Better Together: Cross and Joint Covariances Enhance Signal Detectability in Undersampled Data
This work addresses signal detection in data-science applications, offering incremental improvements in method selection for correlation analysis.
The paper tackles the problem of detecting shared signals between high-dimensional variables in undersampled data, showing that joint and cross covariance matrices reconstruct the signal earlier than self covariances, with performance depending on dimensionality mismatch.

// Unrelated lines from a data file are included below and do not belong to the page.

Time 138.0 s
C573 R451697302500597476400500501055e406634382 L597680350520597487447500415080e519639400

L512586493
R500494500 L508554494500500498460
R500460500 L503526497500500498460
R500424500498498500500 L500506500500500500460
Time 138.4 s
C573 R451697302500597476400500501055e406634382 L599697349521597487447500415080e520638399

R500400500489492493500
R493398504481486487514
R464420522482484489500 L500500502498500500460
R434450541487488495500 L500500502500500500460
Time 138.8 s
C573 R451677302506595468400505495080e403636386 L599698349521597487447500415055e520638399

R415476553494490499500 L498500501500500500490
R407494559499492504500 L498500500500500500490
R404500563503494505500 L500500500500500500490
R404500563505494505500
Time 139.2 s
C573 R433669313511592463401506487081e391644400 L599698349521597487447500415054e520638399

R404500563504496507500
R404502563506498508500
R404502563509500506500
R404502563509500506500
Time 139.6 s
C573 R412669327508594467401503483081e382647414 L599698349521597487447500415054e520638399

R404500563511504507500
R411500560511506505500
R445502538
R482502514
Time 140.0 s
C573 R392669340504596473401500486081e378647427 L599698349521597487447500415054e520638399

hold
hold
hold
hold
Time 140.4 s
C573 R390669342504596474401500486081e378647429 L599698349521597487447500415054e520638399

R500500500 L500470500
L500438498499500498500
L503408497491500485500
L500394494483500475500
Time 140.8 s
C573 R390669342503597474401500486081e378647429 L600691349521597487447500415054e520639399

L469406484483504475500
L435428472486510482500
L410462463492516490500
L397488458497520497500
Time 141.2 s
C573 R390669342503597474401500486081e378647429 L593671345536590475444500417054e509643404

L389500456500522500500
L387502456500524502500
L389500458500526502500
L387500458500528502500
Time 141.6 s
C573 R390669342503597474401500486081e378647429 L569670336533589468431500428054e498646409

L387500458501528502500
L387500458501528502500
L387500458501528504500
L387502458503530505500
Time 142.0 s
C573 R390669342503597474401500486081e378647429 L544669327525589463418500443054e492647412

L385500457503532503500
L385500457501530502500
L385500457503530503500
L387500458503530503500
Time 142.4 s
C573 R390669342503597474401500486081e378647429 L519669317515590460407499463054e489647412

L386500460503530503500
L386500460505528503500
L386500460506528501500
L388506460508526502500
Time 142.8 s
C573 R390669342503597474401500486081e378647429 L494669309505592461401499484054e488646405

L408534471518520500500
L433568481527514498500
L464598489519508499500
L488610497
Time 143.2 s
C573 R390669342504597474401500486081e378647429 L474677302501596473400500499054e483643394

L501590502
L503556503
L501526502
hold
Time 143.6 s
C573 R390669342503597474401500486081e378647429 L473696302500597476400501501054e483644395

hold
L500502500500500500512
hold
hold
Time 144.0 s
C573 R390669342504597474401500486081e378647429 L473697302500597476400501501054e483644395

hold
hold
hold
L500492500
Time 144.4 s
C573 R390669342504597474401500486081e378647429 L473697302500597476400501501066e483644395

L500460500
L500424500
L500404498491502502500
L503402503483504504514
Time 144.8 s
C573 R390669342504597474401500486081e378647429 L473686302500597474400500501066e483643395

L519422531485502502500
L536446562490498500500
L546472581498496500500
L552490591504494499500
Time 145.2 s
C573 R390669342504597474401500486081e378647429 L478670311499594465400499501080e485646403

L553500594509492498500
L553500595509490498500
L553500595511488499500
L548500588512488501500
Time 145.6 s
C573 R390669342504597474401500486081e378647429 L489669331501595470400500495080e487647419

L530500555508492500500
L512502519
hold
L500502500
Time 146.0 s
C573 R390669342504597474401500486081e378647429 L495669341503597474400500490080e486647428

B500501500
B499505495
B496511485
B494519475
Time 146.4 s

Many data-science applications involve detecting a shared signal between two high-dimensional variables. Using random matrix theory methods, we determine when such signal can be detected and reconstructed from sample correlations, despite the background of sampling noise induced correlations. We consider three different covariance matrices constructed from two high-dimensional variables: their individual self covariance, their cross covariance, and the self covariance of the concatenated (joint) variable, which incorporates the self and the cross correlation blocks. We observe the expected Baik, Ben Arous, and Péché detectability phase transition in all these covariance matrices, and we show that joint and cross covariance matrices always reconstruct the shared signal earlier than the self covariances. Whether the joint or the cross approach is better depends on the mismatch of dimensionalities between the variables. We discuss what these observations mean for choosing the right method for detecting linear correlations in data and how these findings may generalize to nonlinear statistical dependencies.